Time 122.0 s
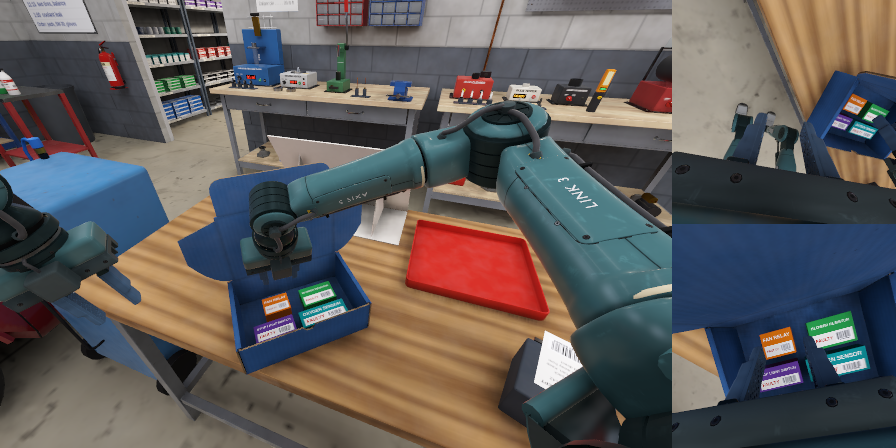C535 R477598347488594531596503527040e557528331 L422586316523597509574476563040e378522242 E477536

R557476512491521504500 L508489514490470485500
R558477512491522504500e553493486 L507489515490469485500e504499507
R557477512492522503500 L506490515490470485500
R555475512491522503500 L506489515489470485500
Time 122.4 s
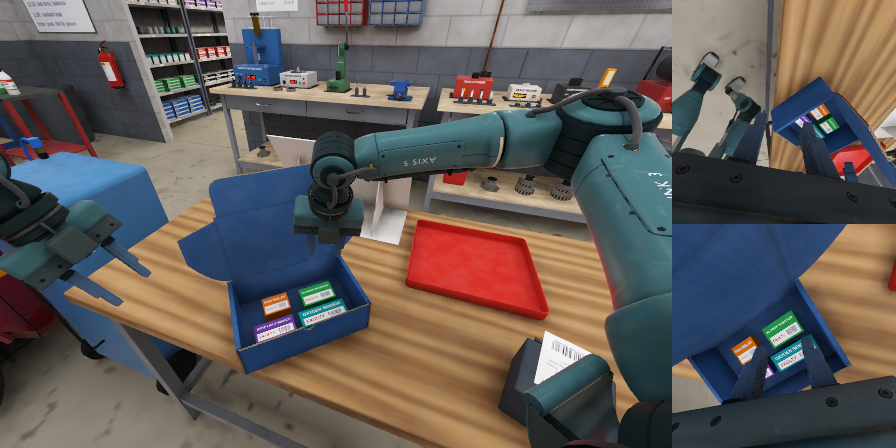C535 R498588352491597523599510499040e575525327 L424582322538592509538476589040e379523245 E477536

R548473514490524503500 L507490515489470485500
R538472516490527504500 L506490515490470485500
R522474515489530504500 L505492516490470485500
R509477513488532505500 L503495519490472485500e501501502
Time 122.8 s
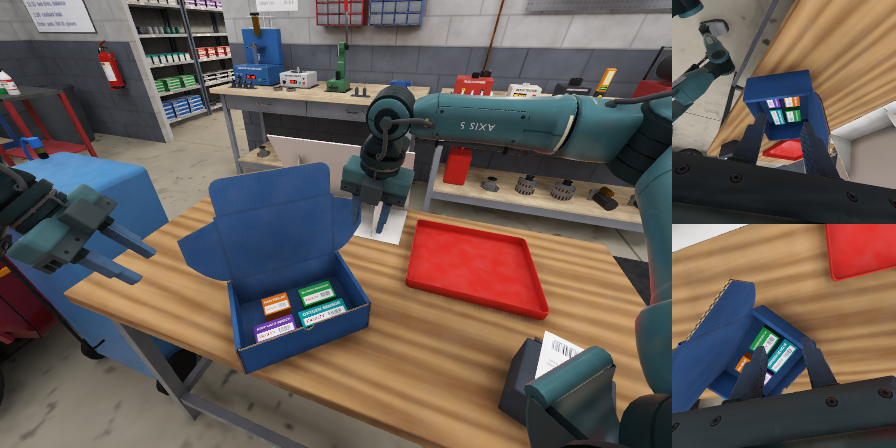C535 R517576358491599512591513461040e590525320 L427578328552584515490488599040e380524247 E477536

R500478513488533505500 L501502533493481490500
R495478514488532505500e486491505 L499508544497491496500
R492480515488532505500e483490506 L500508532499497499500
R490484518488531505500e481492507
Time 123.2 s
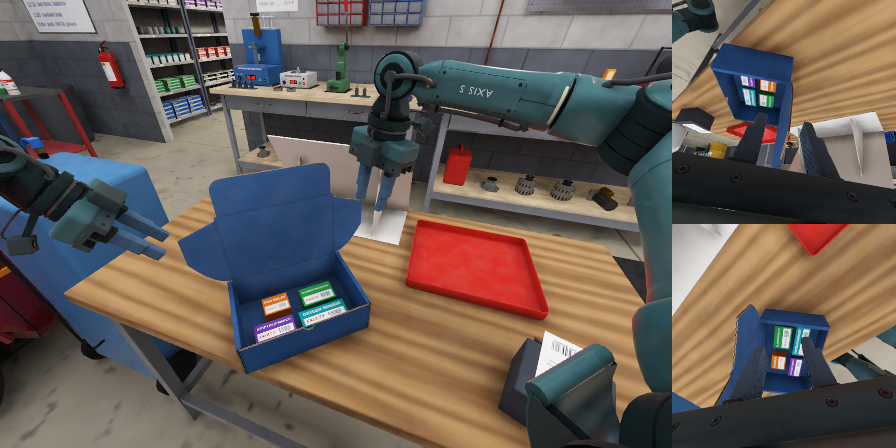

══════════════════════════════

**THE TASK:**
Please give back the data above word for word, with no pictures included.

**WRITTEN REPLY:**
Time 122.0 s
C535 R477598347488594531596503527040e557528331 L422586316523597509574476563040e378522242 E477536

R557476512491521504500 L508489514490470485500
R558477512491522504500e553493486 L507489515490469485500e504499507
R557477512492522503500 L506490515490470485500
R555475512491522503500 L506489515489470485500
Time 122.4 s
C535 R498588352491597523599510499040e575525327 L424582322538592509538476589040e379523245 E477536

R548473514490524503500 L507490515489470485500
R538472516490527504500 L506490515490470485500
R522474515489530504500 L505492516490470485500
R509477513488532505500 L503495519490472485500e501501502
Time 122.8 s
C535 R517576358491599512591513461040e590525320 L427578328552584515490488599040e380524247 E477536

R500478513488533505500 L501502533493481490500
R495478514488532505500e486491505 L499508544497491496500
R492480515488532505500e483490506 L500508532499497499500
R490484518488531505500e481492507
Time 123.2 s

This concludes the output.